Using Effective Receptive Field (ERF) analysis, the authors reveal that traditional dilated convolutions result in a problematic grid-like pattern in the ERF, which is indicative of spatial discrepancies and a lack of local feature integration. The inclusion of the LFE module successfully alleviates these issues, smoothing out the ERF and maintaining consistency across the feature map.

Implications and Future Directions

The findings suggest significant implications for future applications in remote sensing and beyond. The ability to accurately segment small, densely packed objects could enhance diverse tasks such as urban planning, agriculture monitoring, and environmental surveillance. The methodology also holds potential in other domains where small object segmentation is critical, such as biomedical imaging for cell segmentation and pedestrian detection in crowded environments.

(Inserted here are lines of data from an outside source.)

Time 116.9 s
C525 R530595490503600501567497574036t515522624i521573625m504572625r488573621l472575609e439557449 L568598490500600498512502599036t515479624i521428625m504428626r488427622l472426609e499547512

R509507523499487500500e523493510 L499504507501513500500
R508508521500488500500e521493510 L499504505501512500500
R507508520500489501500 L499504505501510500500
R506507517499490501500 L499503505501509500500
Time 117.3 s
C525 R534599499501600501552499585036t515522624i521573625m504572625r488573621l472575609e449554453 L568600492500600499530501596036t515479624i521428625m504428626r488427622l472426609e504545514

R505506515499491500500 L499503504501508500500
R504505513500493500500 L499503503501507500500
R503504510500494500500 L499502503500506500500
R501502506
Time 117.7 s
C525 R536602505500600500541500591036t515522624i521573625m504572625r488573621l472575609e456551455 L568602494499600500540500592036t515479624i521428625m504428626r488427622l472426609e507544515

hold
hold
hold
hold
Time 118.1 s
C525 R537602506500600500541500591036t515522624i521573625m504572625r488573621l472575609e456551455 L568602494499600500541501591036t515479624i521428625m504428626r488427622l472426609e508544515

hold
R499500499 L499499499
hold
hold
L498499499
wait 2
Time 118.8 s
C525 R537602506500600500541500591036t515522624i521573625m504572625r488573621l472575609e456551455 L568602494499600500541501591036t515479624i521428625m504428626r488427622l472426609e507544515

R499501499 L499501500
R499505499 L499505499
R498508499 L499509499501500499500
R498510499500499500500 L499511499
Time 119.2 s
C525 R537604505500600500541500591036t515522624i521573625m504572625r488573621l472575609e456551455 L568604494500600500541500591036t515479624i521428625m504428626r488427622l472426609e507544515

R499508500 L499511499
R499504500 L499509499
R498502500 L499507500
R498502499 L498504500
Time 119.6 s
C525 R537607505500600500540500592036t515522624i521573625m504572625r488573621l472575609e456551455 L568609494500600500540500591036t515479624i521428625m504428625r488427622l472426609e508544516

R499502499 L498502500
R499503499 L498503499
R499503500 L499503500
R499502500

This work opens avenues for further exploration into adaptive dilation strategies that could dynamically adjust dilation factors based on contextual understanding of the scene. Additionally, integrating the proposed architecture with other instance-aware segmentation pipelines could offer more robust solutions for complex segmentation tasks.

In conclusion, this paper presents a compelling case for revising conventional dilated convolution techniques, demonstrating through extensive experimentation and rigorous analysis that consideration of local feature density is crucial for effective small object segmentation in high-resolution remote sensing imagery.